Compatible with Other Styles
Please note that this discussion details how ARPA2 views identity management, but that it is in no place crafted in a way that would make it incompatible with other approaches. ARPA2 may just be the best thing on the planet.
The interactions between local and remote identity provisioning is based on standard mechanisms, as is also explained no our realm crossover pages and where we feel a need for an extension, we make sure to standardise the proposed mechanism so it becomes generally available, as in the case of TLS-KDH and related technologies.

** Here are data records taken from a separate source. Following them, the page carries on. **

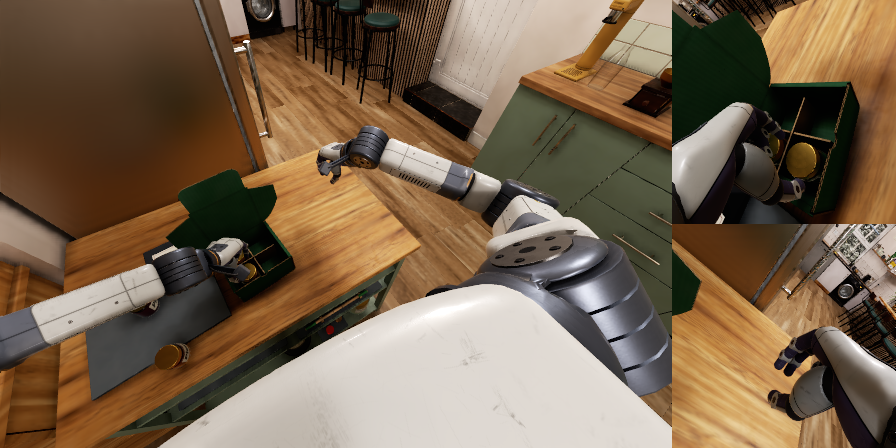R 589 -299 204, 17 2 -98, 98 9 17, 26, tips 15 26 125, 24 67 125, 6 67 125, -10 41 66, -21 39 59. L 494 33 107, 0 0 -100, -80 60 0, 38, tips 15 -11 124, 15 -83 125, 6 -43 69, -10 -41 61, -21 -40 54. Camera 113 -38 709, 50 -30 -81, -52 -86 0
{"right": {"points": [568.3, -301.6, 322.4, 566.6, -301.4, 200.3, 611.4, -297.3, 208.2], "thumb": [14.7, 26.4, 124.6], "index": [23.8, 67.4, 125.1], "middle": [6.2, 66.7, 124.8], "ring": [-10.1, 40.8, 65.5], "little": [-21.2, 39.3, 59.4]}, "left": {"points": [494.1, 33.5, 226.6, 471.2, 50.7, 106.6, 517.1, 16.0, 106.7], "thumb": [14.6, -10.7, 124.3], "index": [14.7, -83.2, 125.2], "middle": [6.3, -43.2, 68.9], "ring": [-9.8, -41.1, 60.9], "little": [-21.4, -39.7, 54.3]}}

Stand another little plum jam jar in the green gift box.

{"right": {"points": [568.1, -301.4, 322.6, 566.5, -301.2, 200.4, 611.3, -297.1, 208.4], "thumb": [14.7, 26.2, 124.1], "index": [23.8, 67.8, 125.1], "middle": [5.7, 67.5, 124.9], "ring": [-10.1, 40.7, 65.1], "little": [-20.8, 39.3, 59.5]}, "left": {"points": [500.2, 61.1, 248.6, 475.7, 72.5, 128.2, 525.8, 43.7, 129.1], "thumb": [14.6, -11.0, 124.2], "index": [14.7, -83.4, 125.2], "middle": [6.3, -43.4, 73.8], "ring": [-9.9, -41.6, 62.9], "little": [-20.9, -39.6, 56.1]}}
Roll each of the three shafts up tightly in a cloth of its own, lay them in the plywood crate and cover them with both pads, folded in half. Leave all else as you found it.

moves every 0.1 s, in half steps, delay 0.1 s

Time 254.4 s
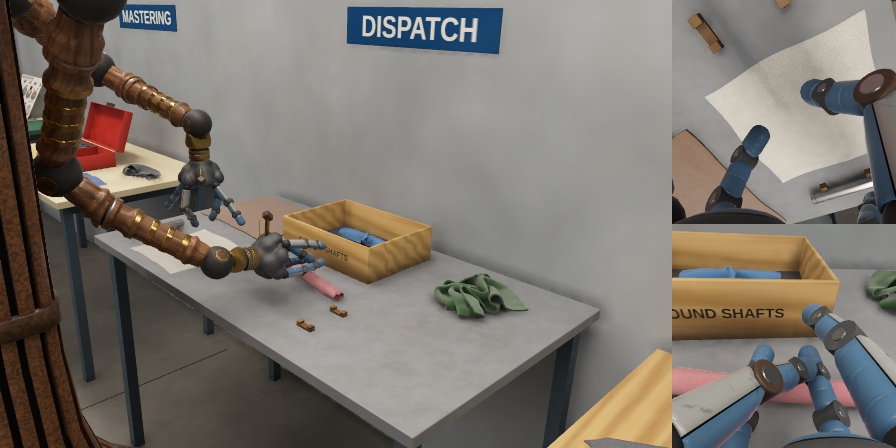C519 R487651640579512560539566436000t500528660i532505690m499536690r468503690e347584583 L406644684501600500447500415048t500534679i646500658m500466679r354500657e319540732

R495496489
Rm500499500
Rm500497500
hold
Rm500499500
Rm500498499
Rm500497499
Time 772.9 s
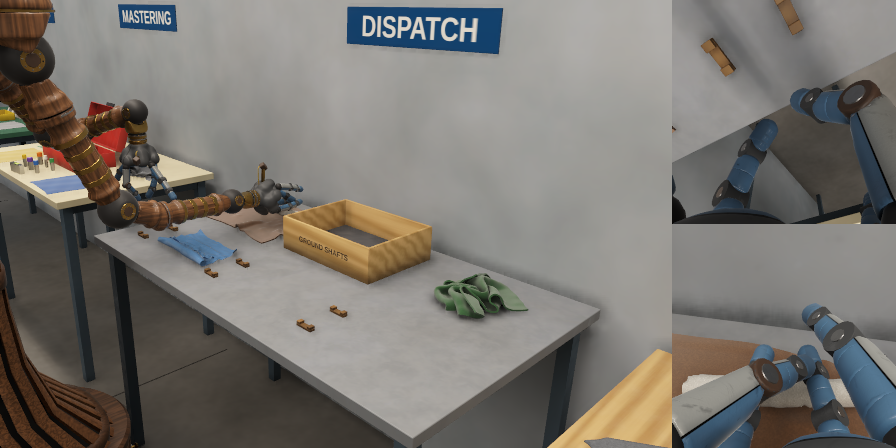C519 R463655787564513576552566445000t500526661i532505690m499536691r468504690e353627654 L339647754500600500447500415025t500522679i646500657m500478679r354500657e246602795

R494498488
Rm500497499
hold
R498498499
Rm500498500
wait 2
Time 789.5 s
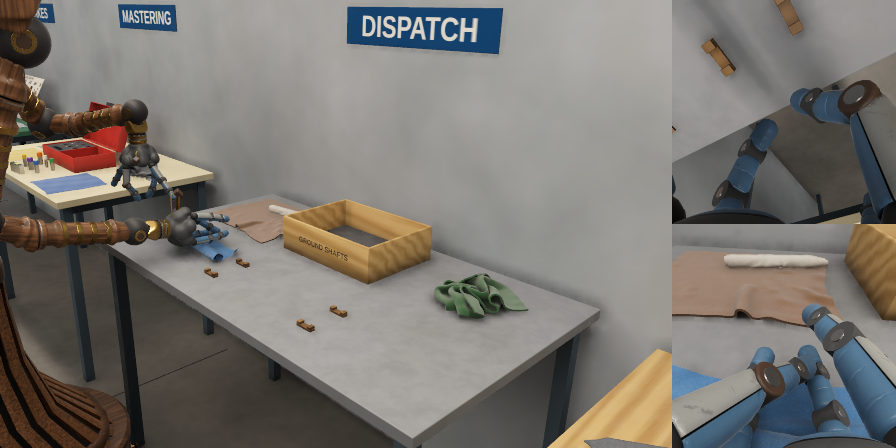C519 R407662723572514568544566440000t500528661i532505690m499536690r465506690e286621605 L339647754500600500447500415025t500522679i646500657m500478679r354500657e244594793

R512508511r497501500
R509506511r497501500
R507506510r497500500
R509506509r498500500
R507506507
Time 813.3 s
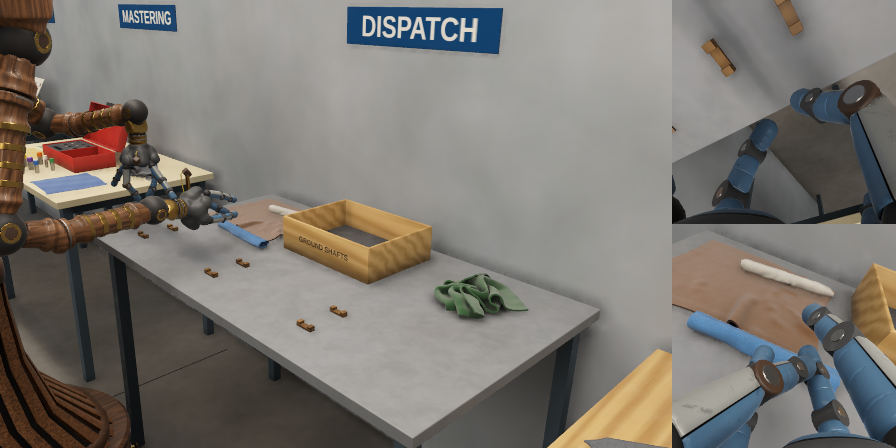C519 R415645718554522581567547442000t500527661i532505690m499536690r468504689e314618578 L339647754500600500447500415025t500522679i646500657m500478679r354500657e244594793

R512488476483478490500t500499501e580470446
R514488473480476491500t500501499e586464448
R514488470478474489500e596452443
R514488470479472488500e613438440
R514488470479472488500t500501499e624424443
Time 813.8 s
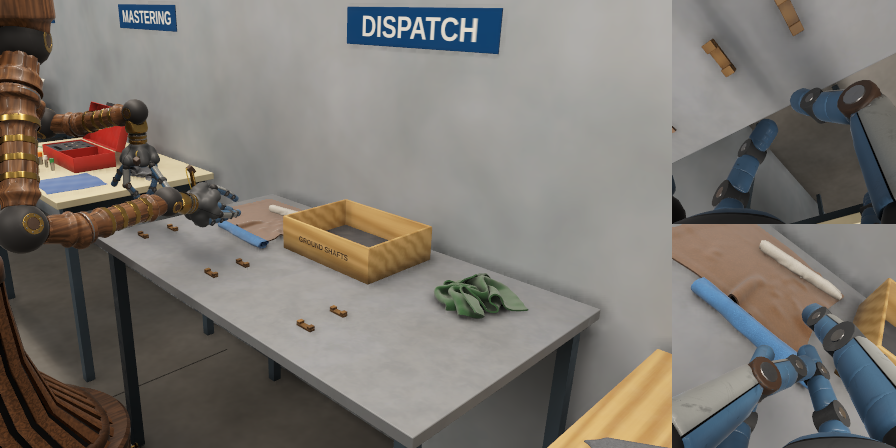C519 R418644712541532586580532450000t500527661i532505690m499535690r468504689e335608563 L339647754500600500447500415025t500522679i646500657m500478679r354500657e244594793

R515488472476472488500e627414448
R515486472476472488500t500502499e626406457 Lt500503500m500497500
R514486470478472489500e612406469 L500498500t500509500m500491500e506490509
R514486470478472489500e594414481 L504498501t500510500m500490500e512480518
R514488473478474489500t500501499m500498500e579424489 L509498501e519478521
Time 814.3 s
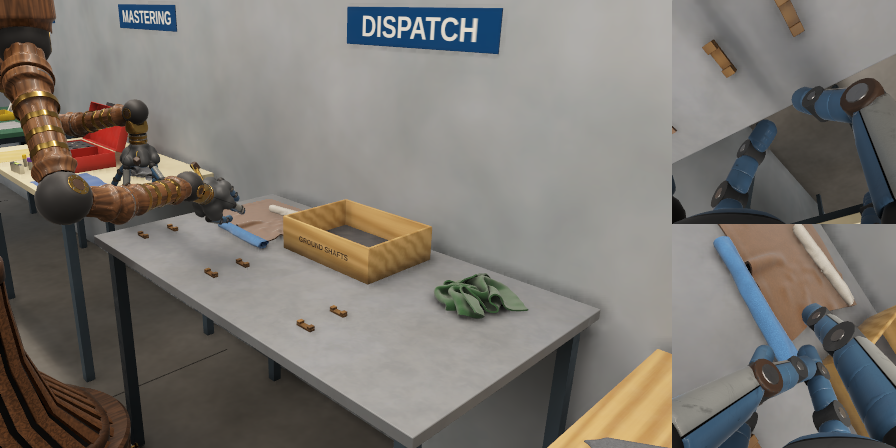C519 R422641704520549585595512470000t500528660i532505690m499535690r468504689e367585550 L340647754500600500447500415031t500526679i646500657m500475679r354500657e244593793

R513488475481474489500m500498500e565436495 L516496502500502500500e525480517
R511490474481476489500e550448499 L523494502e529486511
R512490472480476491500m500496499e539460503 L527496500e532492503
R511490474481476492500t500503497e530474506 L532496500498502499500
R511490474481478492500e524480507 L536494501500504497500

When an ARPA2 client talks to an other type of server, there is still the possibility to claim different external identities. There is no need for co-operation of the remote, other than the normal requirement that goes with realm crossover, that is to trust the client's domain to validate the client identity through some realm crossover mechanism.
When an other type of server talks to an ARPA2 server, it may nog be able to provide as fine or as general types of identities, but a DoNAI can usually be derived from whatever kind of identity. Service management is able to setup local roles, or groups, to represent remote clients. The remote clients will either need to update the server when people enter or leave a role, or more likely the client will have to login to their role's identity separately from their role as a local user. Either scenario can be supported by the ARPA2 server.